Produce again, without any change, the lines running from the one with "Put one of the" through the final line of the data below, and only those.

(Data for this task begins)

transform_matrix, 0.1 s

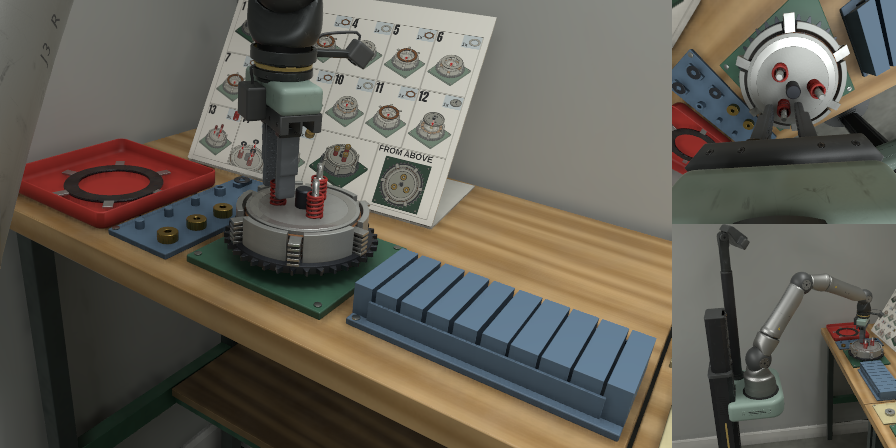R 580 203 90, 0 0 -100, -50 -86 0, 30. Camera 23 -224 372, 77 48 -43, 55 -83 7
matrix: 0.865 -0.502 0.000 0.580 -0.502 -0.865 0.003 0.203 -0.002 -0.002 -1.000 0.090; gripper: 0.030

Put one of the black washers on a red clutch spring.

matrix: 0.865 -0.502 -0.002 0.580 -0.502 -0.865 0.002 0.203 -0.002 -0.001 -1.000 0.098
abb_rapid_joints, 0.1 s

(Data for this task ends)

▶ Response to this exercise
Put one of the black washers on a red clutch spring.

matrix: 0.865 -0.502 -0.002 0.580 -0.502 -0.865 0.002 0.203 -0.002 -0.001 -1.000 0.098
abb_rapid_joints, 0.1 s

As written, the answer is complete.